Another significant feature of Maternity hospitals in Burma is their total lack of effort to alleviate of the pain suffered by women in labour and during childbirth. Women just have to suffer because painless procedures such as epidural anaesthesia are not available, except in expensive private hospitals which are affordable only by rich families of military generals and their cronies.

And, another common feature of Burmese Maternity wards is the very high rate of neonatal jaundice in newborn-babies. One reason is the un-hygienic conditions in the wards leading to infections in newborns. Another reason is the exclusive breastfeeding, which means infants are fed only breast-milk and nothing else, not even water. Because of very prevalent diarrhoeal diseases, lack of clean water supply, unsatisfactory food-hygiene and lack of fly proof latrines in rural areas, nursing mothers are forced to do exclusive breastfeeding. Reduced water intake due to exclusive breast-feeding, coupled with some infections, leads to soaring rates of jaundice cases in new-born babies in Burma.

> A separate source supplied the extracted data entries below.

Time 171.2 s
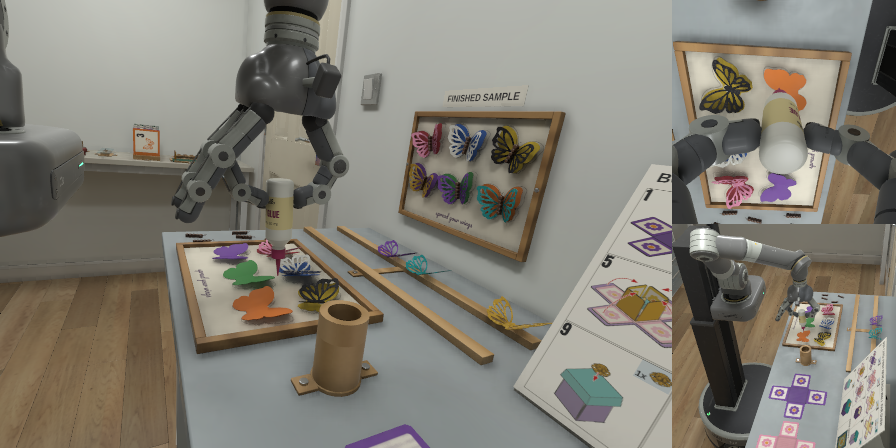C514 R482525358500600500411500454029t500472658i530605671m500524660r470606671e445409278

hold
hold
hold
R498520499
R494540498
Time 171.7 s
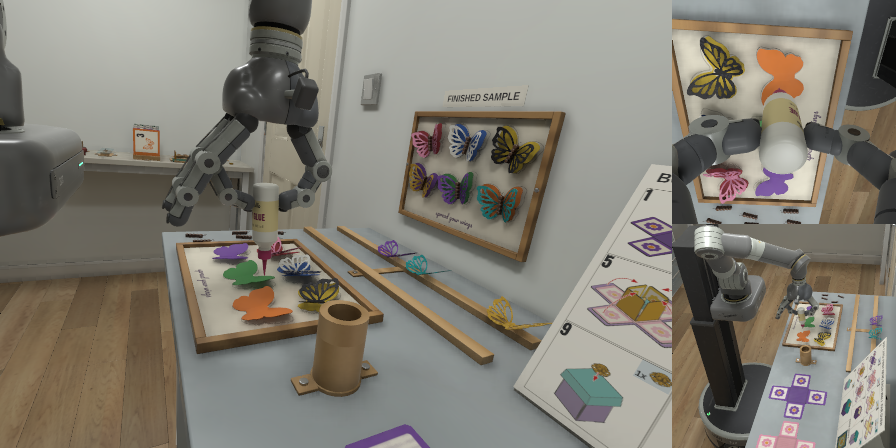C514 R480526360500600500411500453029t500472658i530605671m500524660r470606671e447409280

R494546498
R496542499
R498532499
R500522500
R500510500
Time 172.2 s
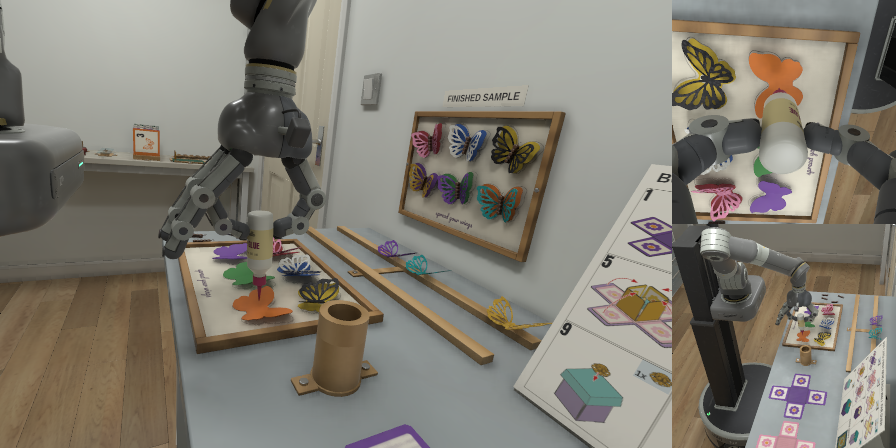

To avoid tiring you down with too much cynicism, we shall rest here for this week, and will continue next week.        


 

Comments

Feraya said _

Thank you very much for telling us about how it was in Burma regarding healthcare at your medical school and hospitals.  It must be worse than ever now.  Looking forward to more cynicism next week.

D Law said _

 "Cynical" is better than the one you proposed in your draft. But I wonder if "Candid"  might be a more-inclusive adjective. I hope you will write enough serial articles to make it into a book, and I'm looking forward for your next one.